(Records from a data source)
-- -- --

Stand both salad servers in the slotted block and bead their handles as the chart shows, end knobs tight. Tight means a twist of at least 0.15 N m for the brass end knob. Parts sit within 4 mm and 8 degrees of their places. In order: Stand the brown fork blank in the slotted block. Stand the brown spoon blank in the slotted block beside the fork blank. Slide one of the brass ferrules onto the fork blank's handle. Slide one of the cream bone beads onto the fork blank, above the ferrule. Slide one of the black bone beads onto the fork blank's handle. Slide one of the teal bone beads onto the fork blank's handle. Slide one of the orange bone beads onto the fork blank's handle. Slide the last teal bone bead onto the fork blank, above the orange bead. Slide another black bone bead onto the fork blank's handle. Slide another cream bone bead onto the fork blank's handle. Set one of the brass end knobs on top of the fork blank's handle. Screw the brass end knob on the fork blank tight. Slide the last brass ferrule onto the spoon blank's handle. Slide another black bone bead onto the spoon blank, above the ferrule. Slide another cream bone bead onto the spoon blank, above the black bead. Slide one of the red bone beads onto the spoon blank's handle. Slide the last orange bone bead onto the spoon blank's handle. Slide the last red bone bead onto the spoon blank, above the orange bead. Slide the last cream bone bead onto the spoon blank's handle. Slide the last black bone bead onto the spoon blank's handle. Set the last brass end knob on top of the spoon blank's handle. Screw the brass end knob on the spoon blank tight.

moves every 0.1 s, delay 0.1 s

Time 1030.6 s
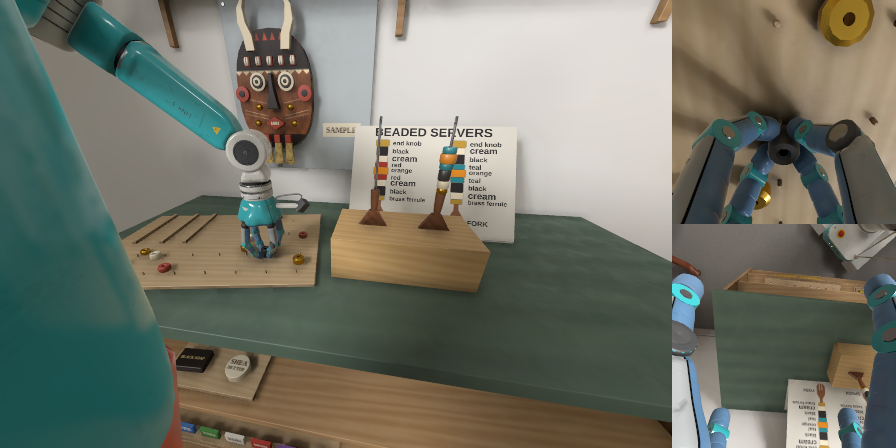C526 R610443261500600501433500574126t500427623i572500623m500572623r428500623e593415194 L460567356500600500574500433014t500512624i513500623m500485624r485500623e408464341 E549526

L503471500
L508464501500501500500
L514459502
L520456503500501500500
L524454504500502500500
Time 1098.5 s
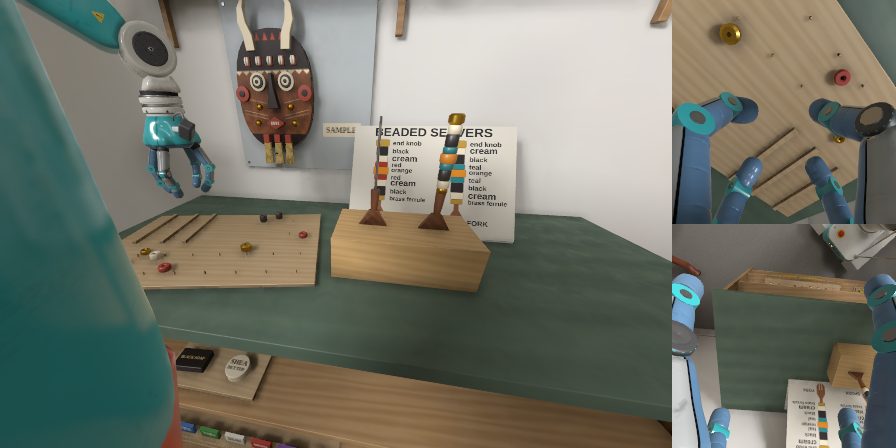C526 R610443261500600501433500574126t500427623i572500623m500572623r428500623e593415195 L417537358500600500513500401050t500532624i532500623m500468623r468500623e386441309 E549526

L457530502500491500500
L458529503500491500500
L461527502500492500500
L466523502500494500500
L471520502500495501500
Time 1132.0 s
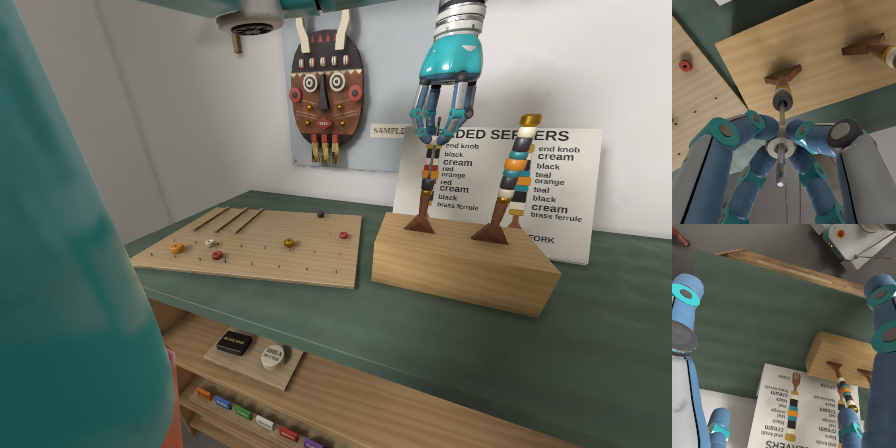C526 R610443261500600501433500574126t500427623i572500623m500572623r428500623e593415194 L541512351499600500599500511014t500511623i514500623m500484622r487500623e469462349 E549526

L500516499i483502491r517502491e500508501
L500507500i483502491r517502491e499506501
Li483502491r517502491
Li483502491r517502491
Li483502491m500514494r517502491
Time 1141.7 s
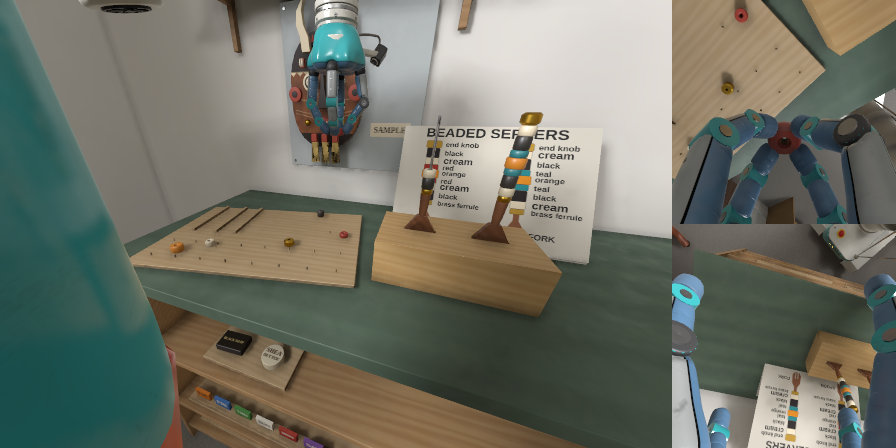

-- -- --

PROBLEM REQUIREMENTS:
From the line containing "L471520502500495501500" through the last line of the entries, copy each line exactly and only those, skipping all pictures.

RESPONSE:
L471520502500495501500
Time 1132.0 s
C526 R610443261500600501433500574126t500427623i572500623m500572623r428500623e593415194 L541512351499600500599500511014t500511623i514500623m500484622r487500623e469462349 E549526

L500516499i483502491r517502491e500508501
L500507500i483502491r517502491e499506501
Li483502491r517502491
Li483502491r517502491
Li483502491m500514494r517502491
Time 1141.7 s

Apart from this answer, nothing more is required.